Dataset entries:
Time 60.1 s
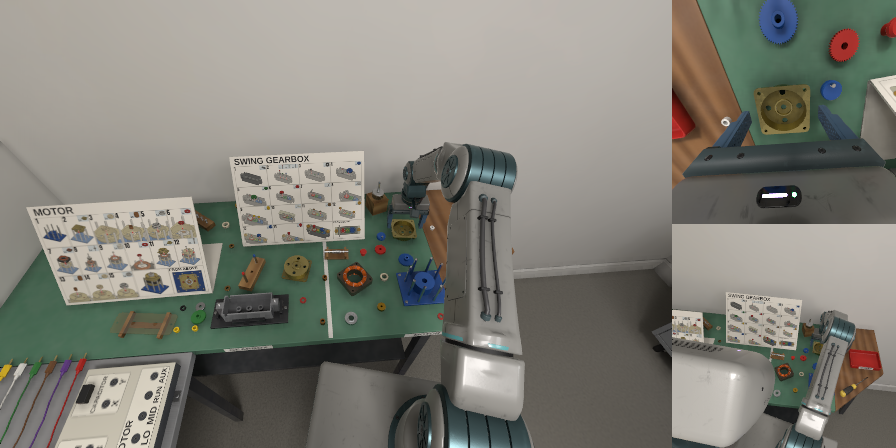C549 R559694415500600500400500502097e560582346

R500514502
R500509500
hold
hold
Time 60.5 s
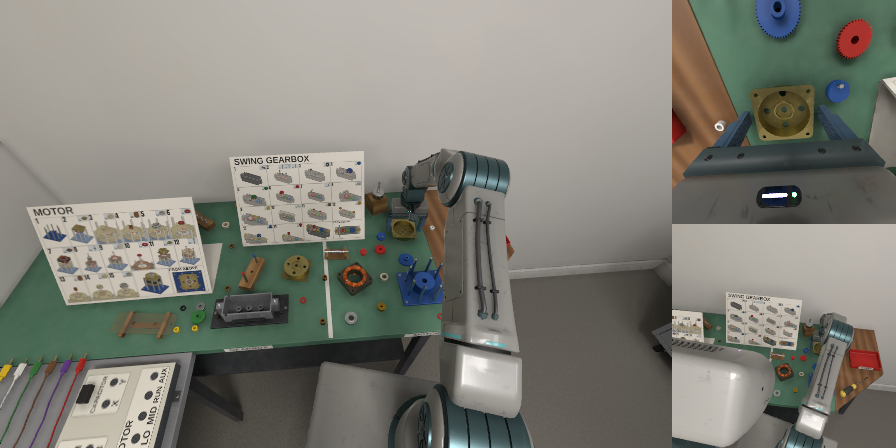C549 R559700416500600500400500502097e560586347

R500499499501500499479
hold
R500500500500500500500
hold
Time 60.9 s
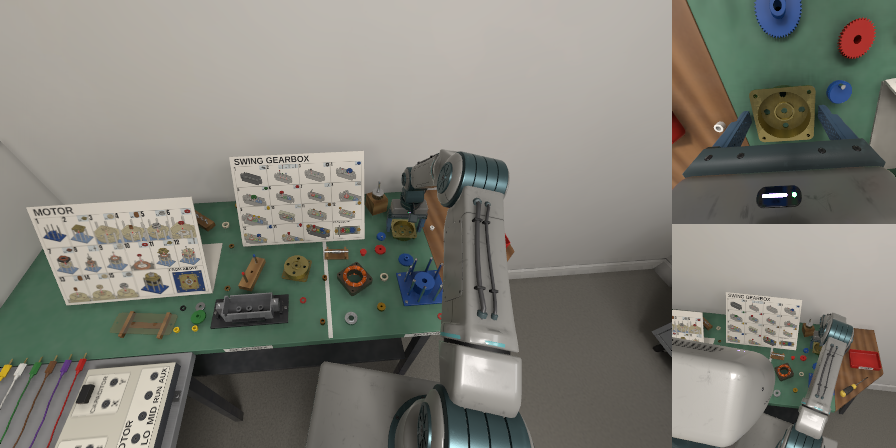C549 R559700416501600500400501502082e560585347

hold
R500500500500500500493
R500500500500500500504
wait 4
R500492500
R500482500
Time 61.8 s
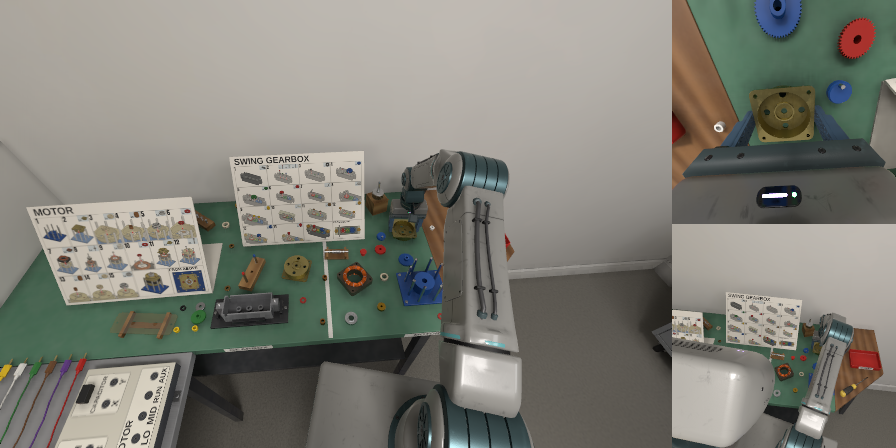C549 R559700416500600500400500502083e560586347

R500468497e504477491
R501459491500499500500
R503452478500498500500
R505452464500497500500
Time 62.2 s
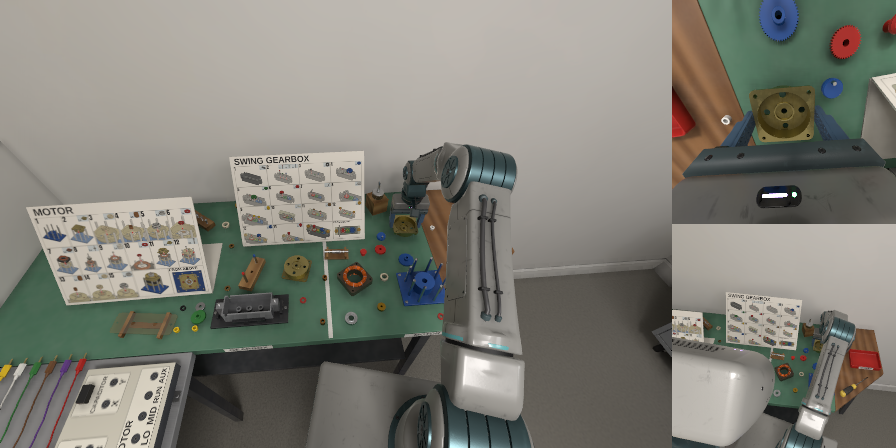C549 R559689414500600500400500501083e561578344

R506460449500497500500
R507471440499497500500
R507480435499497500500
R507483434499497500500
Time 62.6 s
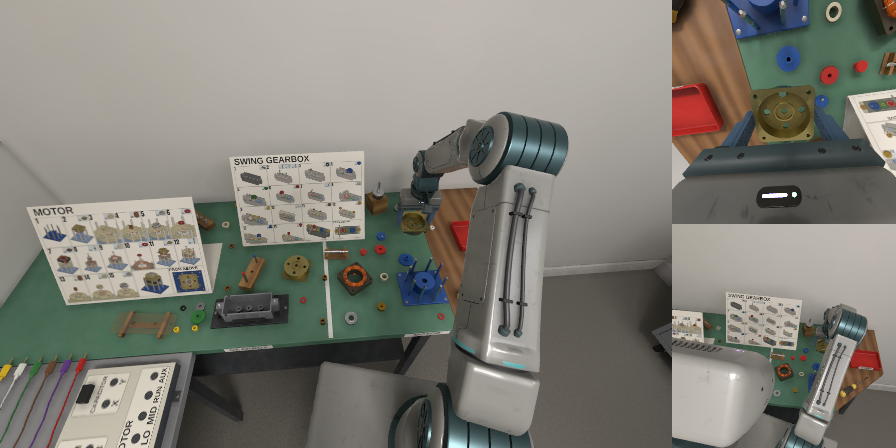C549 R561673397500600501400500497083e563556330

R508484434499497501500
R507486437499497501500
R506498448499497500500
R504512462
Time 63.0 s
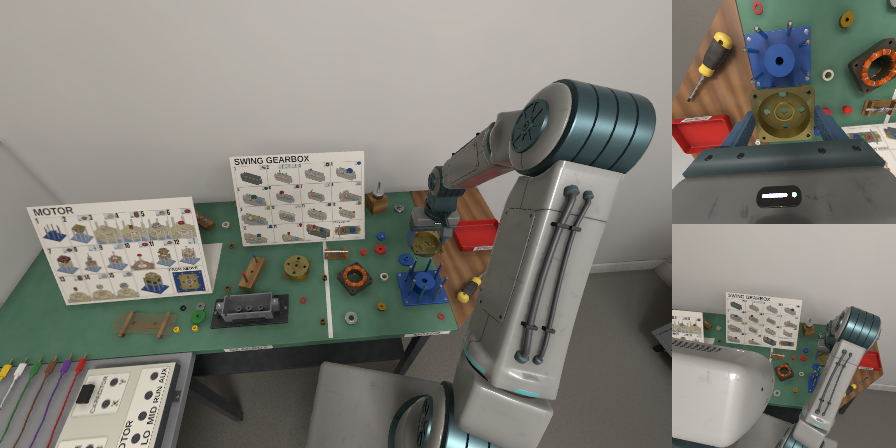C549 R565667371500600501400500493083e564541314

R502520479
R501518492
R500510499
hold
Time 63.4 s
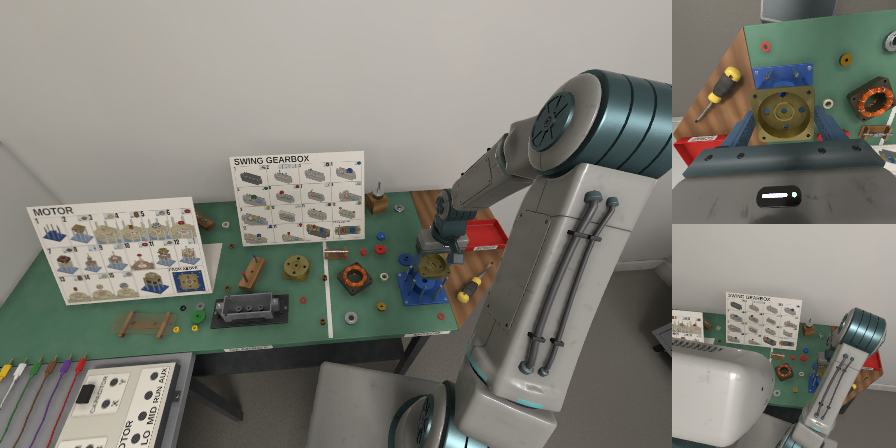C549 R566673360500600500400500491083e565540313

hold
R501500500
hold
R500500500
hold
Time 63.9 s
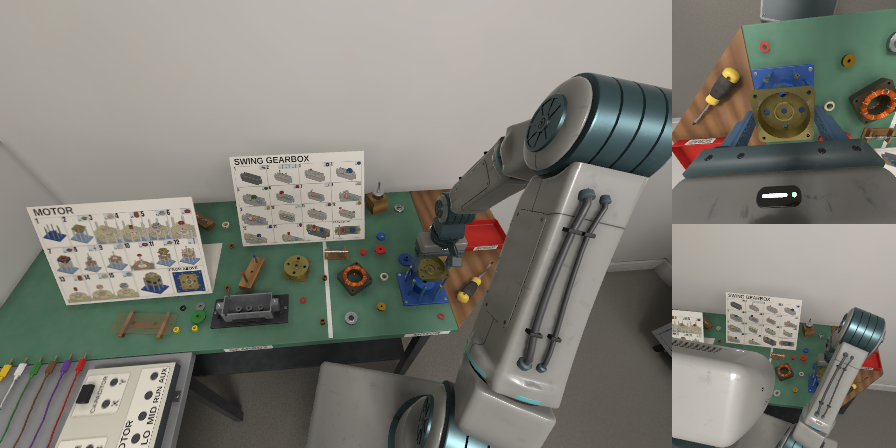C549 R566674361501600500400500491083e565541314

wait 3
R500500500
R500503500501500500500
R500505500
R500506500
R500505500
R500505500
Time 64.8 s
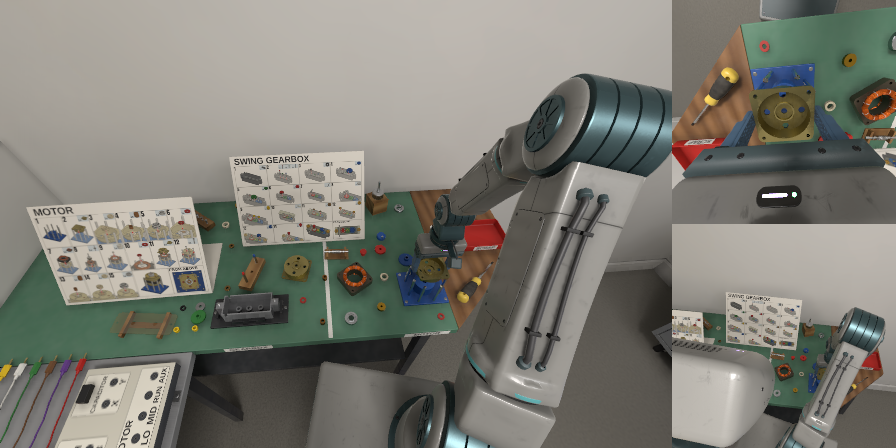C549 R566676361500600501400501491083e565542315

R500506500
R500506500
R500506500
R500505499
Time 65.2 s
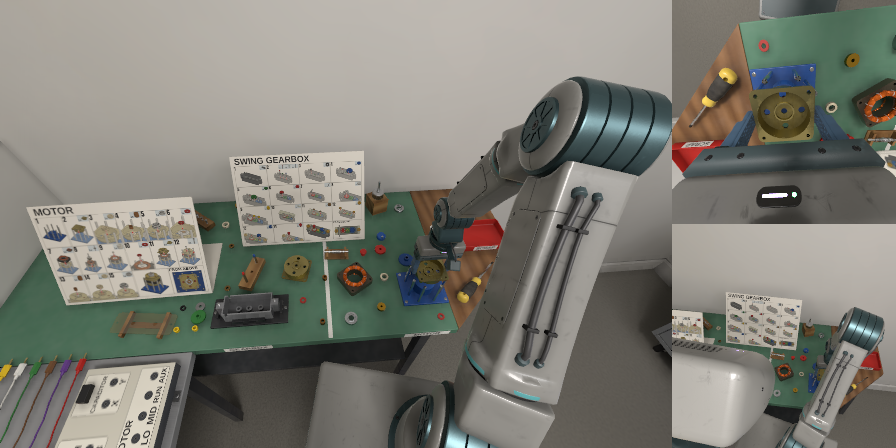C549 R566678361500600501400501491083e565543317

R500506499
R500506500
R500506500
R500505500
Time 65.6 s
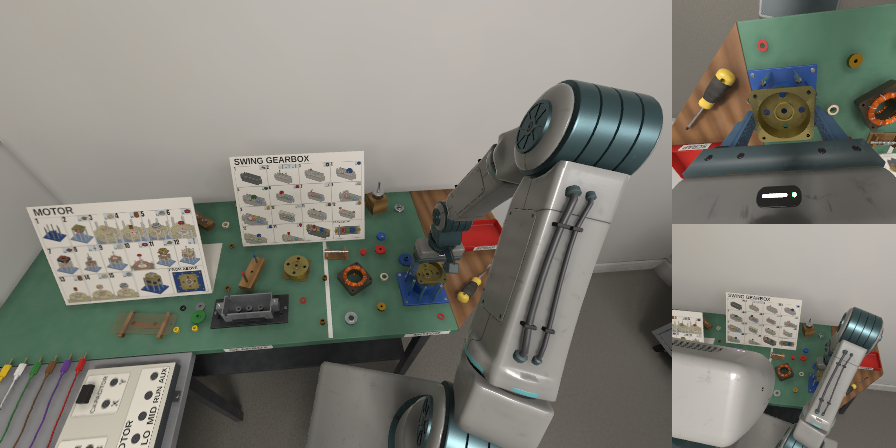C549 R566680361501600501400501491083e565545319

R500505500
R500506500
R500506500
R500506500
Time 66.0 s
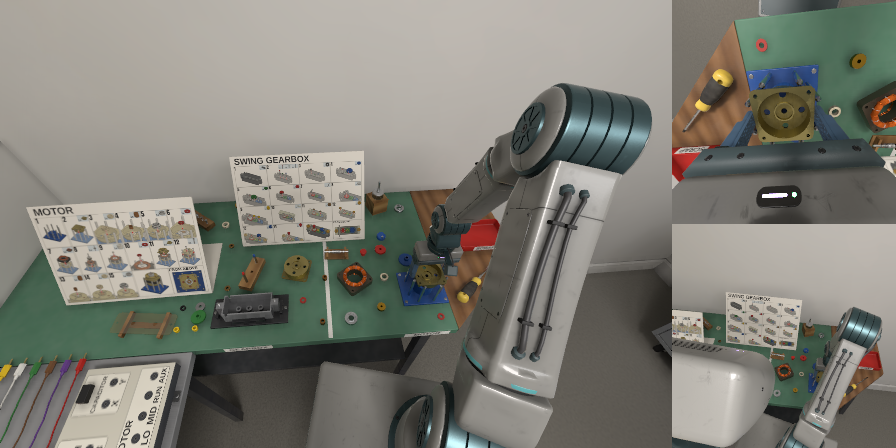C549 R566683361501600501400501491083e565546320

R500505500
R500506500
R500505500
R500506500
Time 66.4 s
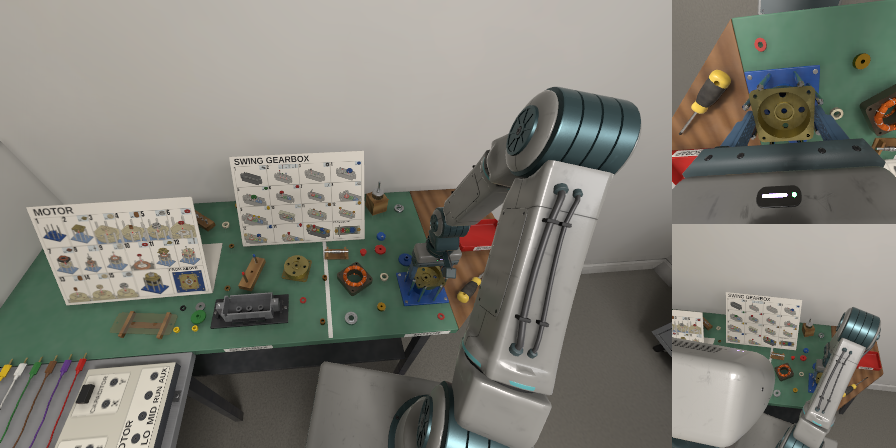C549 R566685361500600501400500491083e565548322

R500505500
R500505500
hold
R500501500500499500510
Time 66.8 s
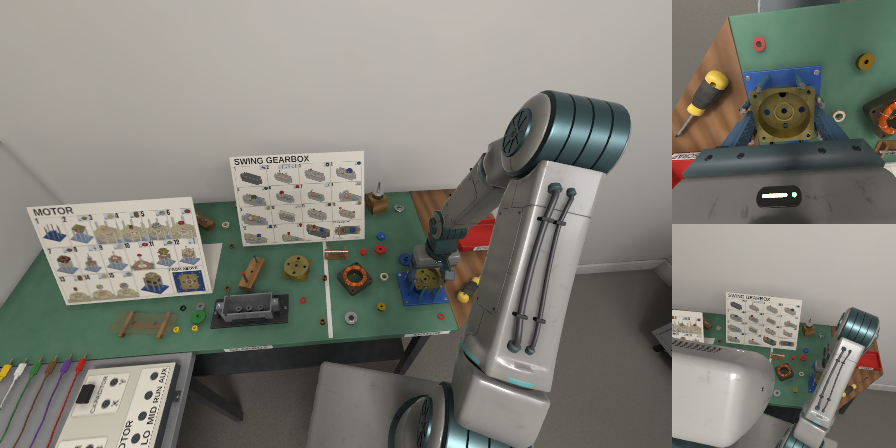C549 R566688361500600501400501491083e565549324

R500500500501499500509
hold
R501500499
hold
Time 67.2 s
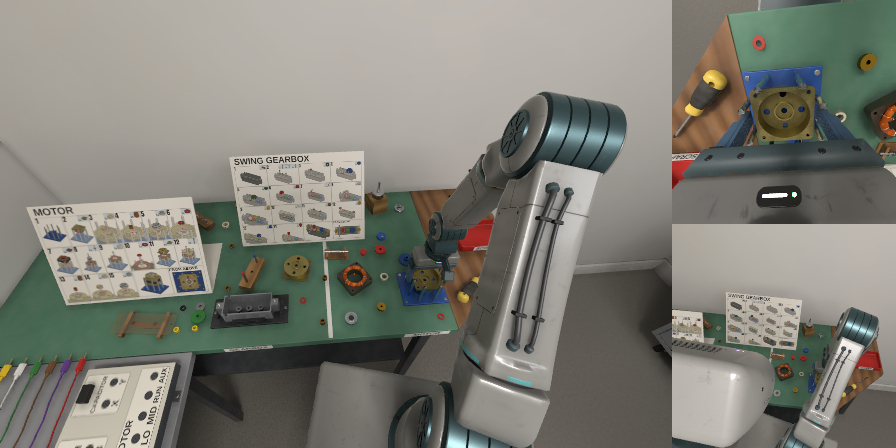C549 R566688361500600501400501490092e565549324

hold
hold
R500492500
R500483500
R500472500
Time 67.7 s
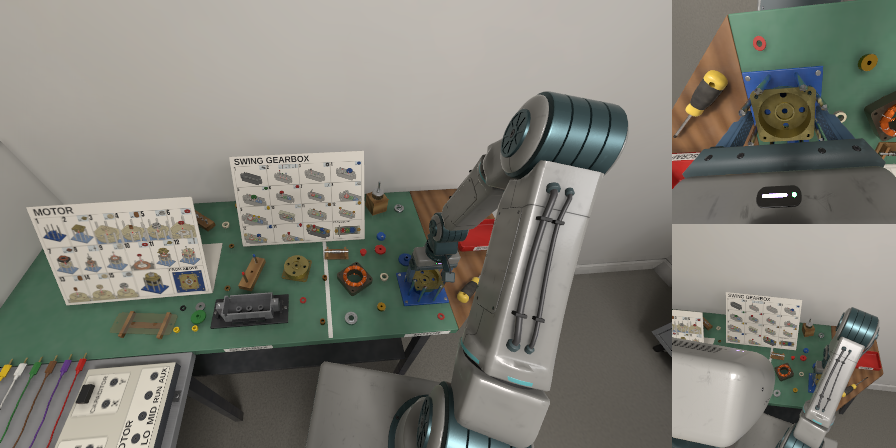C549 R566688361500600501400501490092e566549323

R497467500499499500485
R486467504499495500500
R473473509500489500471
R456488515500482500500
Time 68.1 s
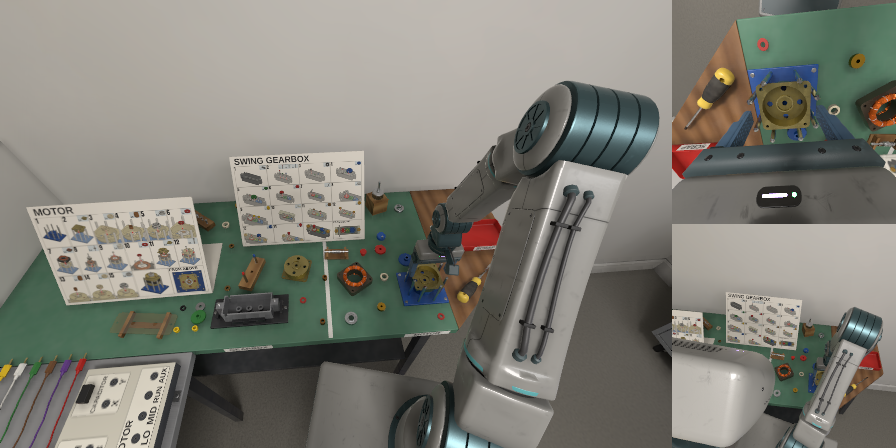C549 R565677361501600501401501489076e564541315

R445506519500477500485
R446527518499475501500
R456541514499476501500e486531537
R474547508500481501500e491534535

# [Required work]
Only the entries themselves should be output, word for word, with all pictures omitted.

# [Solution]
Time 60.1 s
C549 R559694415500600500400500502097e560582346

R500514502
R500509500
hold
hold
Time 60.5 s
C549 R559700416500600500400500502097e560586347

R500499499501500499479
hold
R500500500500500500500
hold
Time 60.9 s
C549 R559700416501600500400501502082e560585347

hold
R500500500500500500493
R500500500500500500504
wait 4
R500492500
R500482500
Time 61.8 s
C549 R559700416500600500400500502083e560586347

R500468497e504477491
R501459491500499500500
R503452478500498500500
R505452464500497500500
Time 62.2 s
C549 R559689414500600500400500501083e561578344

R506460449500497500500
R507471440499497500500
R507480435499497500500
R507483434499497500500
Time 62.6 s
C549 R561673397500600501400500497083e563556330

R508484434499497501500
R507486437499497501500
R506498448499497500500
R504512462
Time 63.0 s
C549 R565667371500600501400500493083e564541314

R502520479
R501518492
R500510499
hold
Time 63.4 s
C549 R566673360500600500400500491083e565540313

hold
R501500500
hold
R500500500
hold
Time 63.9 s
C549 R566674361501600500400500491083e565541314

wait 3
R500500500
R500503500501500500500
R500505500
R500506500
R500505500
R500505500
Time 64.8 s
C549 R566676361500600501400501491083e565542315

R500506500
R500506500
R500506500
R500505499
Time 65.2 s
C549 R566678361500600501400501491083e565543317

R500506499
R500506500
R500506500
R500505500
Time 65.6 s
C549 R566680361501600501400501491083e565545319

R500505500
R500506500
R500506500
R500506500
Time 66.0 s
C549 R566683361501600501400501491083e565546320

R500505500
R500506500
R500505500
R500506500
Time 66.4 s
C549 R566685361500600501400500491083e565548322

R500505500
R500505500
hold
R500501500500499500510
Time 66.8 s
C549 R566688361500600501400501491083e565549324

R500500500501499500509
hold
R501500499
hold
Time 67.2 s
C549 R566688361500600501400501490092e565549324

hold
hold
R500492500
R500483500
R500472500
Time 67.7 s
C549 R566688361500600501400501490092e566549323

R497467500499499500485
R486467504499495500500
R473473509500489500471
R456488515500482500500
Time 68.1 s
C549 R565677361501600501401501489076e564541315

R445506519500477500485
R446527518499475501500
R456541514499476501500e486531537
R474547508500481501500e491534535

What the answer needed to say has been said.